By the way, if any of you are using Kludge to do anything interesting, send me a picture!


A note on process

In case anyone’s curious, I thought I’d let you know sort of what my process is when I’m working on Kludge.

Most importantly, I keep my eyes open when I’m out and about.  I live in Dallas, so we’ve got a fairly decent variety in our skyline.  I take photos when I can, and look at pictures of interesting buildings online. There is sort of a vocabulary of city architecture — some buildings have alternating stripes of material (what I call “buffers” in the script), some buildings have windows that wrap around, some have blank walls without windows, some are monolithic and flat on their facades, and others have all kinds of details extruding out from their surfaces.  My job is to take those basic architectural ideas, and make a system that is capable of creating them on the fly, for any mixture of features.

It doesn’t always work.

The first step is always to model out the structure by hand.  Everything you do in Maya has a corresponding command in MEL.  In theory, if you can do it manually, you can do it in a script.  I’ll work out a list of steps that are involved in creating a particular bit of geometry, and write out a sort of “pseudo-code” that summarizes the process.  Then I figure out what MEL commands will give me the desired result.  Usually this involves a lot of guess-and-check and many trips to the technical documentation.  MEL is good at a lot of things, but it can be incredibly difficult to find a scripted solution that mimics human creative judgment. “select the faces that are facing outward from the building” is great if you’re talking to a modeler, but translating that into code can be tricky.

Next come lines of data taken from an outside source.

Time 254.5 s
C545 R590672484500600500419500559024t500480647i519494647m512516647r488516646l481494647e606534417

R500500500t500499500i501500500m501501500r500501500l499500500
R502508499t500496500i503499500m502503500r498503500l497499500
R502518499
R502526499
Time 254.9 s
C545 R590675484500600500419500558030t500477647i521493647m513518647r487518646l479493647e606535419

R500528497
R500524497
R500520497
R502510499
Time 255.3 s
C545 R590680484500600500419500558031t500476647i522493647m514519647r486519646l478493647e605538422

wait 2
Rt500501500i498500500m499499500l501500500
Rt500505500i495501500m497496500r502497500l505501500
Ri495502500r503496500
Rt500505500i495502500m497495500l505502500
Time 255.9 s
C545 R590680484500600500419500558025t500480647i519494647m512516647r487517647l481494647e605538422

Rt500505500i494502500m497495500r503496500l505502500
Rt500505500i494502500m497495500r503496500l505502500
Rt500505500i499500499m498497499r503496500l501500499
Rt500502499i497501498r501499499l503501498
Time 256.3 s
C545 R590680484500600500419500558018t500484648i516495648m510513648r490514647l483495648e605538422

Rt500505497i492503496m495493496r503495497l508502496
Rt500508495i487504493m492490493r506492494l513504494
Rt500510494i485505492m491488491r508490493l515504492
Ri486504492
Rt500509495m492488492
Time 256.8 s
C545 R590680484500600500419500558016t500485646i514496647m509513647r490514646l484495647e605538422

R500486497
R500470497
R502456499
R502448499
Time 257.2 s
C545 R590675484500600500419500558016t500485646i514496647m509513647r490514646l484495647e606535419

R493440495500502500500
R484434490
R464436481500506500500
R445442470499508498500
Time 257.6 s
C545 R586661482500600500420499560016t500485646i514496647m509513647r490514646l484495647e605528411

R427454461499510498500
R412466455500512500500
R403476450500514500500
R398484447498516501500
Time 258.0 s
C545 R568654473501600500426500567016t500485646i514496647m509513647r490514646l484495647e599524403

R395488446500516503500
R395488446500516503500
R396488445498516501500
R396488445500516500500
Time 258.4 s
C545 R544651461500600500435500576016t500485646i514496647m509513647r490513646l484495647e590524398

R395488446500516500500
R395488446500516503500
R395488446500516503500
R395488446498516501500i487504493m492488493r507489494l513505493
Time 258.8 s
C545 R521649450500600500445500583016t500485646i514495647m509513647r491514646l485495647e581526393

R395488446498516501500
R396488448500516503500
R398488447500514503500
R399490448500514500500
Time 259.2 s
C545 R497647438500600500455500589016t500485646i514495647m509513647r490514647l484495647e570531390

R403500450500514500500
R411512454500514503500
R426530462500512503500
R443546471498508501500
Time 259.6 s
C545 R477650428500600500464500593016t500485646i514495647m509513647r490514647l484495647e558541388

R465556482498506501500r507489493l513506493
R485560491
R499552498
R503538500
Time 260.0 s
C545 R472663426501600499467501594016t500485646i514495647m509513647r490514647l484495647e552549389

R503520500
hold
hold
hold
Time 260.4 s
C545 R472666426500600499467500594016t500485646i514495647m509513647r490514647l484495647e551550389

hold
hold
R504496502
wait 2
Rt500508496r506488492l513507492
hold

At the core of Kludge there is the default building — the only building that is guaranteed to work perfectly every time.  Whenever I add a new feature, I work with this default building at default settings until I make it work correctly.  The “ideal test case” is something I come back to throughout the testing process — every time I make a major change, the first thing I check is to see whether the default setup still works as expected.

After that, I try out a handful of other configurations.  If all goes well, then I proceed to do everything I can to break the system.  Most of the time, this is not difficult.  Usually, I try to “user-proof” the system to the best of my imagination, but the truth is, there are more ways to break Kludge than there is time for me to fix them.  All I can really do is try to make the system as flexible as possible.

A lot of the functionality of Kludge will eventually involve randomization, and I really can’t ensure that every combination of features will look good, or even work at all.  But I guess that’s really the power of working procedurally — if you don’t like the result, in a couple minutes, you can have an entirely different building.  There’s no reason not to try a bunch of different things and only keep what works.